Now add all this to compose.yml
:
telegram:
build:
context: telegram
stop_signal: SIGINT
env_file: .env
environment:
- TELEGRAM_TOKEN=${TELEGRAM_TOKEN}
- TELEGRAM_CHAT_ID=${TELEGRAM_CHAT_ID}
ports:
- "8000:8000"
And the secrets ТОКЕН_БОТА
And ВАШ_ЧАТ_ID
V .env
:
TELEGRAM_TOKEN=<ТОКЕН_БОТА>
TELEGRAM_CHAT_ID=<ВАШ_ЧАТ_ID>
3. Let’s make friends between Alertmanager and Telegram
It’s time to figure out exactly where we will send notifications. Theoretically Alertmanager can send messages anywherebut we know that today our choice is Telegram.
Let’s start small. Let’s write a rule that will let us know when the certificate has less than 90 days of life left. For those who want to go deeper – into documentation collected various requests. IN prometheus
create a file alert.rules.yml
and write there:
groups:
- name: ssl-alerts
rules:
- alert: Expiry Soon
expr: ssl_cert_not_after - time() < 86400 * 90
for: 1m
labels:
severity: critical
annotations:
summary: "SSL certificate is expiring soon (less than 90 days)"
Let’s add a couple of lines to prometheus_config.yml
:
rule_files:
- "/etc/prometheus/alert.rules.yml"
alerting:
alertmanagers:
- static_configs:
- targets:
- "alertmanager:9093"
Now let’s do the following: create a directory called alertmanager
and put the file in it alertmanager_config.yml
:
route:
group_by: ["instance"]
repeat_interval: 3h
receiver: "telegram-webhook"
receivers:
- name: "telegram-webhook"
webhook_configs:
- url: "http://telegram:8000/alert"
Well, ours compose.yml
also wants attention, add a container alertmanager
:
alertmanager:
image: quay.io/prometheus/alertmanager
container_name: alertmanager
command:
- "--config.file=/etc/alertmanager/alertmanager_config.yml"
ports:
- "9093:9093"
volumes:
- ./alertmanager:/etc/alertmanager
And now – the magic:
docker-compose down; docker-compose up -d
So let’s see what our Alertmanager feels comfortable:

and the rule in Prometheus has taken its working position:

After about a minute, Prometheus will realize that there are some problems:

And after about 30 seconds, Alertmanager will send a notification to our service:

Which will forward it to you in Telegram:

That’s all!

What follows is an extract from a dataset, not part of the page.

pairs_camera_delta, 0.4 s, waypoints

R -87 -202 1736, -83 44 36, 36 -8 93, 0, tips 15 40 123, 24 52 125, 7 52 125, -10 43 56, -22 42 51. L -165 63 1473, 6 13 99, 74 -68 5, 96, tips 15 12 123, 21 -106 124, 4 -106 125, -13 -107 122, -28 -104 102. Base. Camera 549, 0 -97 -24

Now you have a bot in your arsenal that keeps its finger on the pulse of your services and, if something happens, instantly sounds the alarm! Well, you also feel this scent of opportunity, right?
Conclusion
Certificate monitoring is not an obsession, it is a concern. Enjoy comfort, technology, don’t forget to water your plants and monitor certificates.